I hope you are still with me. Let’s see the architecture. Unfortunatelly there will be no beautiful examples of Peter Zumthor’s works, we will talk about a bit different architecture. How the ChatGPT and other guys work. 

So, we upload our PDFs, they get divided into smaller chunks or tokens, then the text is translated into weird symbols that the machine understands and stored in the database. So when you ask a question, the machine translates it again to weird numbers, searches for the similar ones in the database, checks the matched ones, and finally starts to talk like a human with the help of one of the LLM models and NLP.

All countries in Europe divide their lands into 3 parts: States, Regions, and Districts or Communes. So I collected the data of the land division for each country, these 3 NUTS layers, to later merge it with the list of building codes. It turned out that apart from 27 countries, there are 92 States, 238 Regions, and 1217 Districts in Europe. So you can imagine the scale of the database for the building regulations.

They are divided into two categories, as we talked before. Eurocodes and regulations by country. And these are only the main regulations for each country.

02 EXTRACT INFO

We have two datasets, one for EU units and another for document names. Of course, no one will merge it manually. From both of them, the text gets extracted from PDFs, preprocessed and by prompting only required information is extracted.

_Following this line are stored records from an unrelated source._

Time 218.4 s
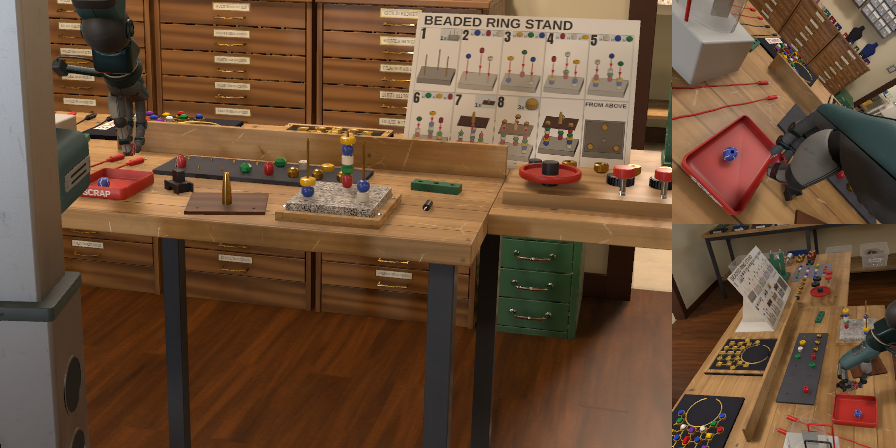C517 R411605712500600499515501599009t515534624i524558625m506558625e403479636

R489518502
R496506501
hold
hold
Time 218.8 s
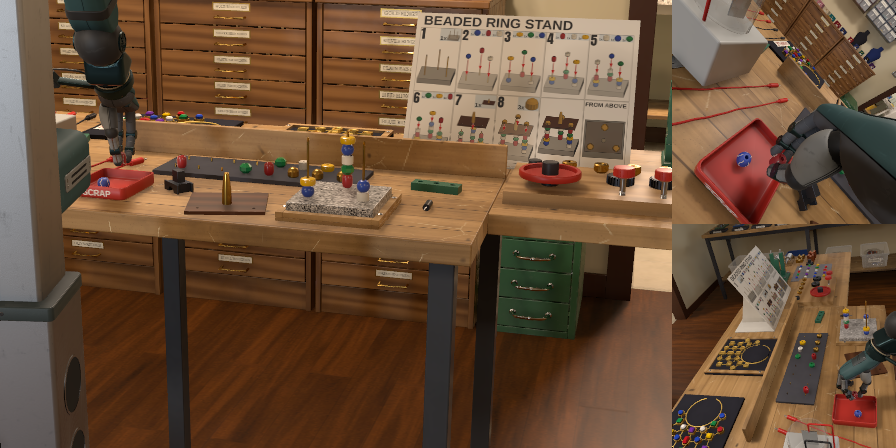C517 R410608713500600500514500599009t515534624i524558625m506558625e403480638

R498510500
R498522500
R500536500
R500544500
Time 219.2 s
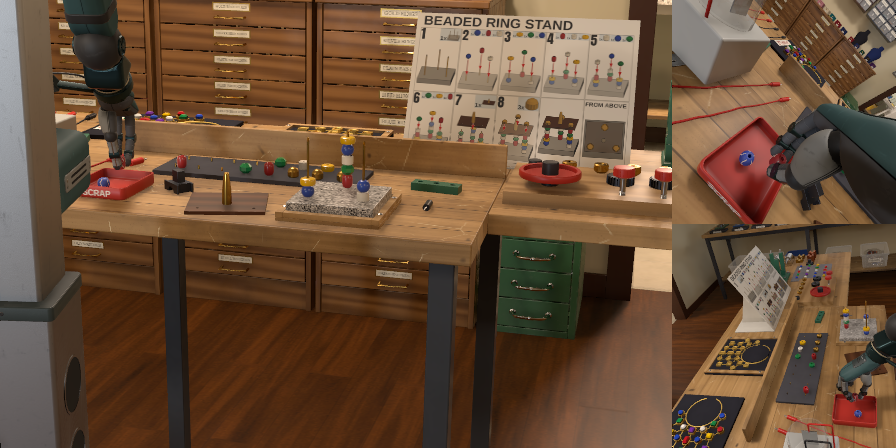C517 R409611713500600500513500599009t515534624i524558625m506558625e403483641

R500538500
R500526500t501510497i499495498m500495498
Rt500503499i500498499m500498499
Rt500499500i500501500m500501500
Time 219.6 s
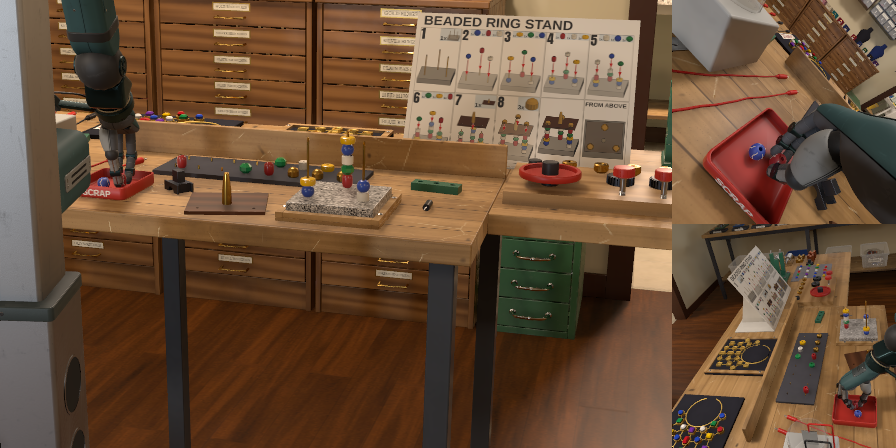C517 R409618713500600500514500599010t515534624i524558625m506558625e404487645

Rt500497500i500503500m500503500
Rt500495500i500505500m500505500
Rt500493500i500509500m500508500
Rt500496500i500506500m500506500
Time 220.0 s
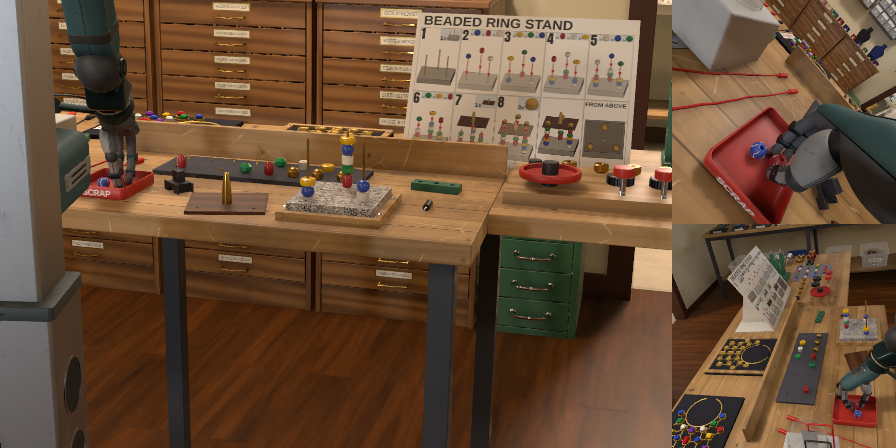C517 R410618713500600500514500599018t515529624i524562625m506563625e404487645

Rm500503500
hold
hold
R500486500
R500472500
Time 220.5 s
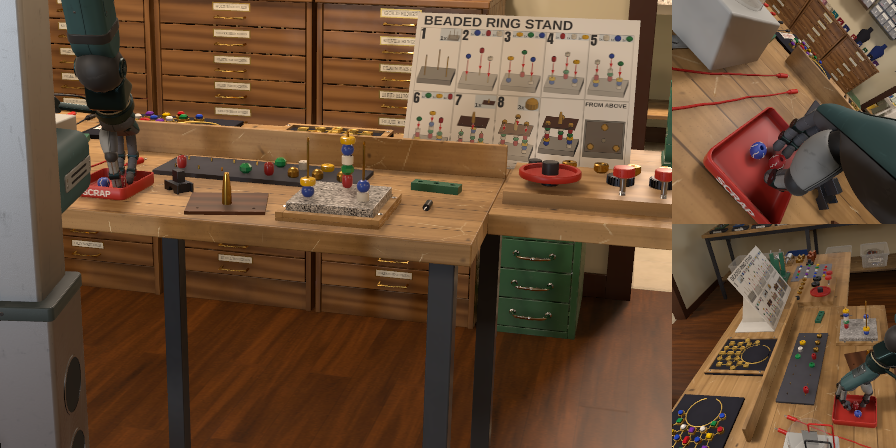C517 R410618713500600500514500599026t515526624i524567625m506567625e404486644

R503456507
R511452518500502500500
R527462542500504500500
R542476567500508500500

So for example, you can ask IT to give you a clean .csv file with documents name, its country, region, ets. 

Just like that

Now, people usually don’t build their own LLMs, they use APIs of existing models like gpt, bert, ets. So the workflow of building the chatbot is that we store PDFs, use an embed chain which is built on langchain, the thing for splitting the data and translating it to machine language. Then we use OpenAI API to get access to the LLM model we need.

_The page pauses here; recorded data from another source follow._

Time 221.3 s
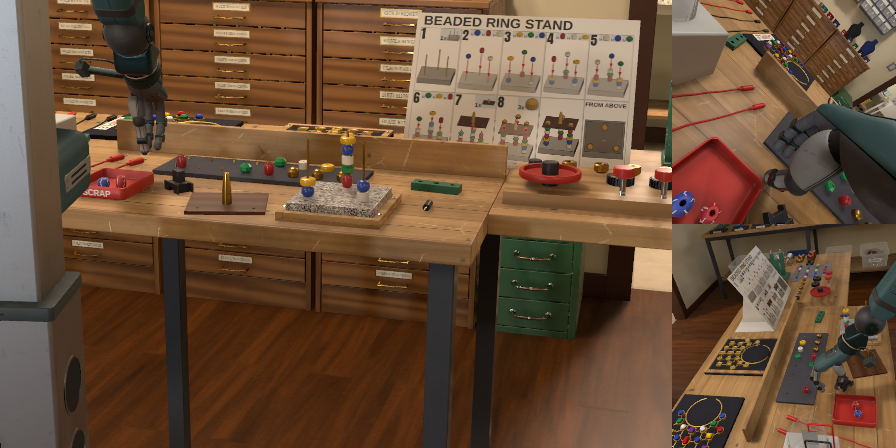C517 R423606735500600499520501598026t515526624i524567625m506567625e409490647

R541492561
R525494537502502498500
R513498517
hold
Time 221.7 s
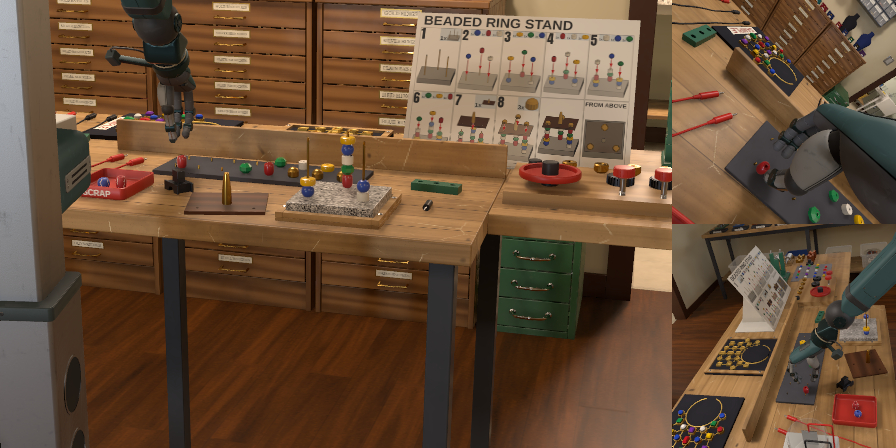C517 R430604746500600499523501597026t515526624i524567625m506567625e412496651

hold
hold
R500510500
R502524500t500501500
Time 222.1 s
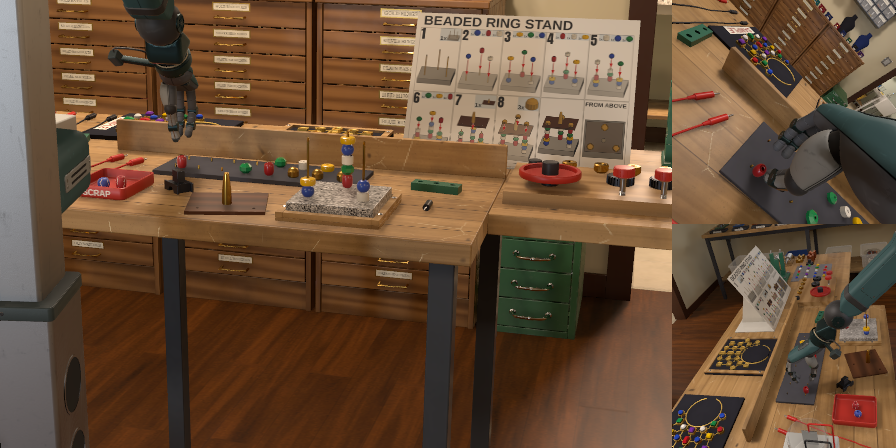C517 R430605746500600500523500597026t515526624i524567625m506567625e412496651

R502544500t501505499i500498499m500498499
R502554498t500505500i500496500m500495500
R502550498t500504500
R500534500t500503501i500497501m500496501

Dash, another tool, serves as a builder for our web app. 

All of this mixes together, and again by some magic coding it turns into an app.

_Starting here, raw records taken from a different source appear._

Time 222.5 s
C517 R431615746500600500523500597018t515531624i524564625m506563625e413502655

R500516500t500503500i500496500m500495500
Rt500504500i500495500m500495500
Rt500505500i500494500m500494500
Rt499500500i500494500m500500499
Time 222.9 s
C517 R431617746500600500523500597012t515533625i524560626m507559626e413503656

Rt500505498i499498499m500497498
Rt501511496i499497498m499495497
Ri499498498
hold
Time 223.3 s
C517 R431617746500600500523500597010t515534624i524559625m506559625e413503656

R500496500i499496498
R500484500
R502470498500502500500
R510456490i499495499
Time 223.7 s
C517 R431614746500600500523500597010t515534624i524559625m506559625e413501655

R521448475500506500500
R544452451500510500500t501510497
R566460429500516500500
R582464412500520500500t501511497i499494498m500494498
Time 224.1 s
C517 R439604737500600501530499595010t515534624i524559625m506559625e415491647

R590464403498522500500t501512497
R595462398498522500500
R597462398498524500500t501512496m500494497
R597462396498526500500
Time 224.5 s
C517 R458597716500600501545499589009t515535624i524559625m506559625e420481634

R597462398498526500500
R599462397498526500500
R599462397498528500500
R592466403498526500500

These are the responses from the demo. So it can search for the name of the documents. Or for some more specific information.

And the language problem it’s not a problem at all.

PERSPECTIVE

04 MODEL READING

Imagine being able to check the regulations for your specific project? I think it would be amazing.

So, you will upload the IFC file, which contains the objects’ definition, relationship between them. Then words like door, window, fence, roof, etc. will be extracted and the element from the IFC file will be recognized by the app. And you will be able to talk to chatbot if this exact element, from this exact model, designed in this exact country meets the regulations.

05 DATA VISUALISAION

Mapping regulations to latitude-longitude, to have a dataset that will be super useful for future use, when you start a new project or reconstruct one.

CONCLUSION

In conclusion, the platform proposed consists of a pre-trained chatbot, a way to extract information from the dataset, interaction with your model, and data visualization.